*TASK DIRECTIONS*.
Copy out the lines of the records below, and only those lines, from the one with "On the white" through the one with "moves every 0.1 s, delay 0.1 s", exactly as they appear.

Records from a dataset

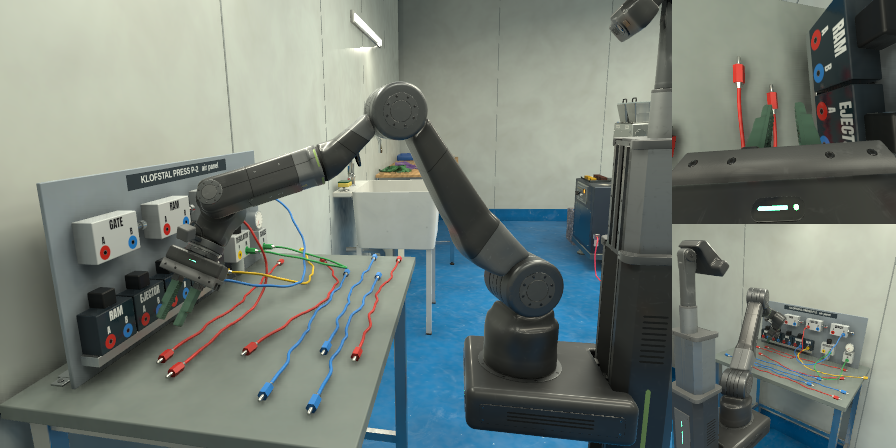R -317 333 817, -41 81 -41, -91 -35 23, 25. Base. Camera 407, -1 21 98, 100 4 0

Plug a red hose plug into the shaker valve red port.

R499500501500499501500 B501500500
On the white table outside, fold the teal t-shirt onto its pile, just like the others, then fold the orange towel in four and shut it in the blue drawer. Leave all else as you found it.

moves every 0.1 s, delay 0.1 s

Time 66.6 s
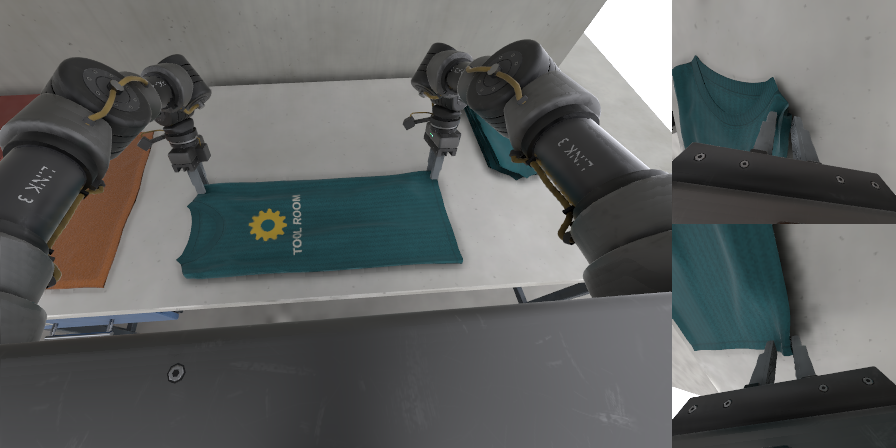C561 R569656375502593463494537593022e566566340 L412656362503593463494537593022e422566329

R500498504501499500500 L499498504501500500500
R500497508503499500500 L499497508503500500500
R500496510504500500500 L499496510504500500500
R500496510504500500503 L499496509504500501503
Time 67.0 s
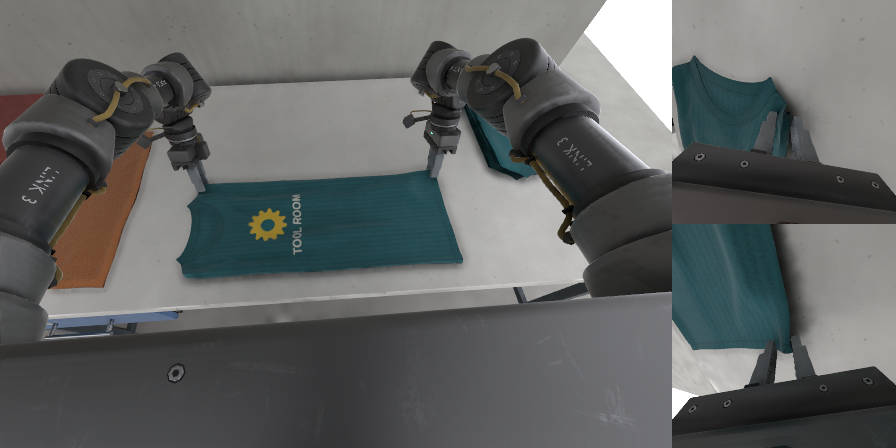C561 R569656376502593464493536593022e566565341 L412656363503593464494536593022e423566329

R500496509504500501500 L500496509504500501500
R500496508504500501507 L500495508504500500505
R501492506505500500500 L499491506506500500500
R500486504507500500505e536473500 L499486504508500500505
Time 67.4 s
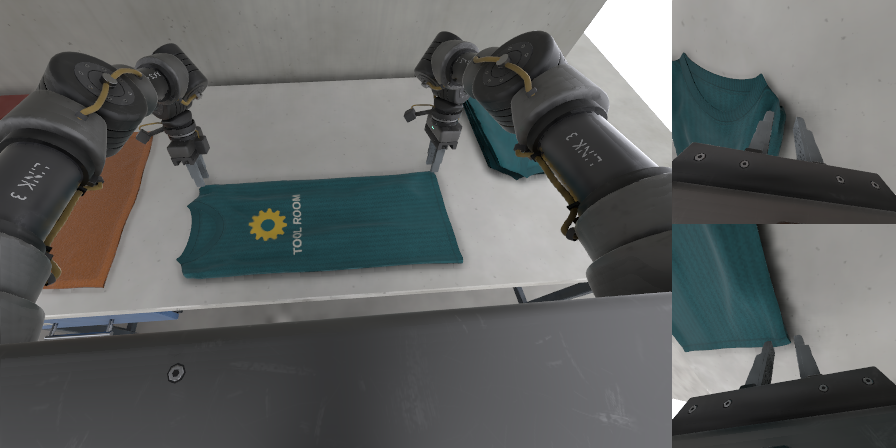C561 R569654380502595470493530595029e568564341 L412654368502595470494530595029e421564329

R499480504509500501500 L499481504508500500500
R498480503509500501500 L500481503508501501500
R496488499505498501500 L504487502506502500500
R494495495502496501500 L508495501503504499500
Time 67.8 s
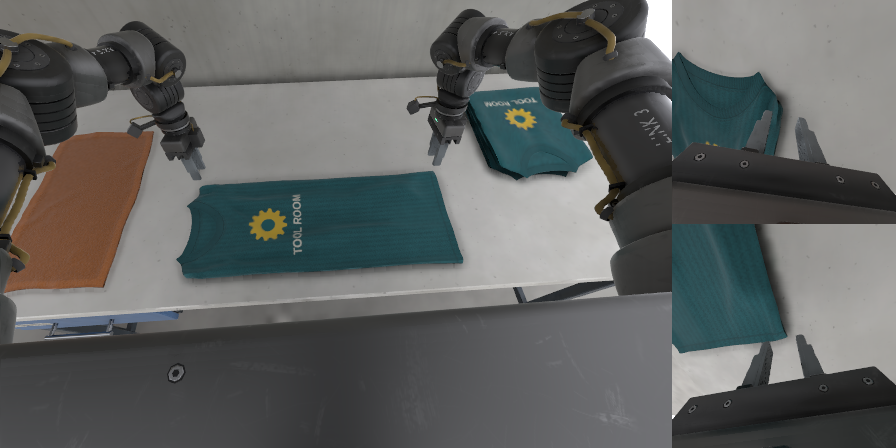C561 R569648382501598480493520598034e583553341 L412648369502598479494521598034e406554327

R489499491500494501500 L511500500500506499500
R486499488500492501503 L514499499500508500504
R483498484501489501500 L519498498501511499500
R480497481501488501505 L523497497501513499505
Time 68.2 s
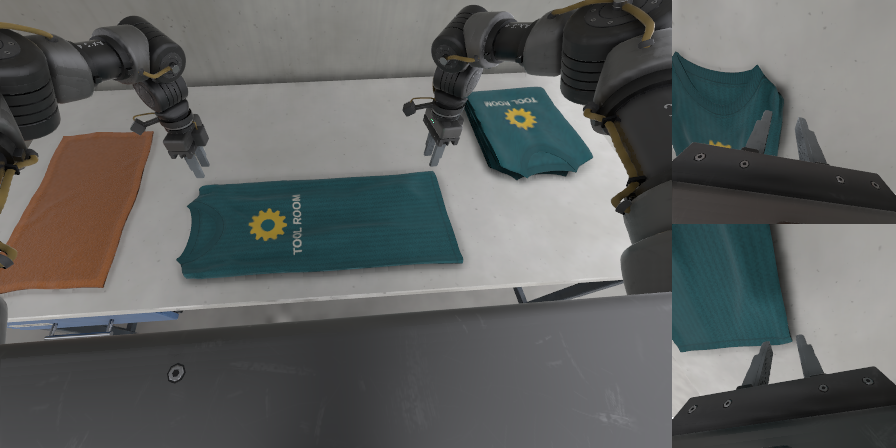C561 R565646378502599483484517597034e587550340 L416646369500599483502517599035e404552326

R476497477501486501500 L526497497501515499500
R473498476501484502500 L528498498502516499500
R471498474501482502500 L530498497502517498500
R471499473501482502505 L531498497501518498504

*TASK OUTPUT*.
On the white table outside, fold the teal t-shirt onto its pile, just like the others, then fold the orange towel in four and shut it in the blue drawer. Leave all else as you found it.

moves every 0.1 s, delay 0.1 s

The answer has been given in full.